Un référendum contre l’arbitraire à bout touchant

Suisse • Dernière ligne droit pour le référendum contre la «loi fédérale sur les mesures policières de lutte contre le terrorisme» (MPT), combattue par la gauche, les Verts, les Juristes démocrates de Suisse ou le Parti Pirate.

D’ici le 14 janvier, la coalition référendaire doit récolter les 50’000 signatures contre la nouvelle loi votée en septembre par le parle- ment. Pour l’heure, seules 45’600 signatures ont été recueillies. Alors que des experts universitaires en droit avaient écrit une lettre ouverte pour dénoncer les dangers «des risques inhérents engendrés par la poursuite d’une politique du risque zéro», les parlementaires ont passé outre.

Plusieurs points noirs ressortent du texte. Tout d’abord la notion extrêmement vague de «terroriste potentiel», laquelle ne suppose la commission d’aucune infraction pénale, mais seulement la présence d’«indices»qu’une personne «pourrait mener des activités terroristes», notamment en« [propageant] de la crainte».

De plus, le texte définit «les activités terroristes» comme étant des «actions destinées à influencer ou à modifier l’ordre étatique». Avec une définition aussi large, des activités politiques pourraient être taxées d’activités terroristes, même si elles ne sont pas menaçantes ou violentes, estime le comité référendaire, qui parle de la création d’une nouvelle notion de «présomption de dangerosité».

«Avec la MPT, des mesures incisives peuvent être ordonnées sur la seule base de présomptions et hypothèses. La différenciation entre des «indices actuels et concrets» et un «soupçon concret» exigeant l’ouverture d’une procédure pénale demeure peu claire», explique les Juriste démocrates de Suisse (JDS).

Ce simple soupçon entraînera des mesures disproportionnées. L’Office fédéral de la police (Fedpol) pourra mettre en place, sans contrôle judiciaire, tout un arsenal de mesures répressives comme l’obligation de se présenter et de participer à des entretiens, l’interdiction de contact ou de quitter le territoire, la surveillance électronique et la localisation par téléphonie mobile, mais aussi l’assignation à résidence à titre préventif. Ces mesures s’appliqueront aux enfants à partir de l’âge de 12 ans (15 ans pour l’assignation à une propriété).

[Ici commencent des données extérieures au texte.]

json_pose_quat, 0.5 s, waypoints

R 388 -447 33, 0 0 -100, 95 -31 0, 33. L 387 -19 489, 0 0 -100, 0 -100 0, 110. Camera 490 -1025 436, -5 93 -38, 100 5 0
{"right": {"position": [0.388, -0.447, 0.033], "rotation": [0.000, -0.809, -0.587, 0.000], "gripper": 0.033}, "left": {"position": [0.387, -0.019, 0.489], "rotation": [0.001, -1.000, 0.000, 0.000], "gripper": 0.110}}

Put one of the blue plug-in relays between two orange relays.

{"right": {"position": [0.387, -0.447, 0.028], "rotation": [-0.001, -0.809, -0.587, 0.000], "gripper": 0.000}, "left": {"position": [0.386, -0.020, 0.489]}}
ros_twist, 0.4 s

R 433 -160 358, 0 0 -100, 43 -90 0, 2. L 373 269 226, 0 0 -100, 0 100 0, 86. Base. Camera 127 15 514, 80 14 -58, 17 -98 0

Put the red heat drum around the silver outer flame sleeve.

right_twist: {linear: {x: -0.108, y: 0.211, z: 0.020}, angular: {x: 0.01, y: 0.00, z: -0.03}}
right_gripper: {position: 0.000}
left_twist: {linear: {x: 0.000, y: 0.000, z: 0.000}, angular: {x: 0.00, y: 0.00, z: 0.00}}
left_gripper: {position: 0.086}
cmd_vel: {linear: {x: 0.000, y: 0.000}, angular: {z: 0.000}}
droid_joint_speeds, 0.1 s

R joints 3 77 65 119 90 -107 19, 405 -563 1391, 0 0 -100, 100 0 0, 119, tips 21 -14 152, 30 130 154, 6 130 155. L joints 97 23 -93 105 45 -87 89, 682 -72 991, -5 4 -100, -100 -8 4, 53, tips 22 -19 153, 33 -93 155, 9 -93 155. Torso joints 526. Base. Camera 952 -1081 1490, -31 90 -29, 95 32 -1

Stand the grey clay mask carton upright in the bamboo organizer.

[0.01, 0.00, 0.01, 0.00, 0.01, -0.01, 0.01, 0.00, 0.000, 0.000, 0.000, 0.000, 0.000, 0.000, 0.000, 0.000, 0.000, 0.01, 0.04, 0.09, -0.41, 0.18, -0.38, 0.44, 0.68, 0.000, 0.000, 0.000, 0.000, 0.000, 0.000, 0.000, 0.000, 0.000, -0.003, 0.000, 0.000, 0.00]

«Ces mesures prévues constituent des atteintes aux droits fondamentaux des personnes concernées. Ainsi, l’assignation à résidence est contraire à l’art. 5 CEDH parce qu’elle a lieu sans lien avec une infraction concrète», rappelle les JDS. «Cette loi s’inscrit en porte-à-faux avec la Convention des Nations Unies relative aux droits de l’enfant. Les mesures policières prévues entraîneront la stigmatisation, voire la criminalisation, des jeunes sans qu’ils/elles aient été coupables d’une infraction pénale», souligne Pauline Schneider, vice-présidente de la Jeunesse socialiste suisse dans les colonnes du journal Services publics.

«Par une formulation absurdement vague de la loi, chaque citoyen peut devenir une menace terroriste. Il en résulte de l’arbitraire, des dénonciations et des procès sans fin. Nous devons prévenir cela», estime pour conclure Jorgo Ananiadis, co-président du Parti Pirate Suisse.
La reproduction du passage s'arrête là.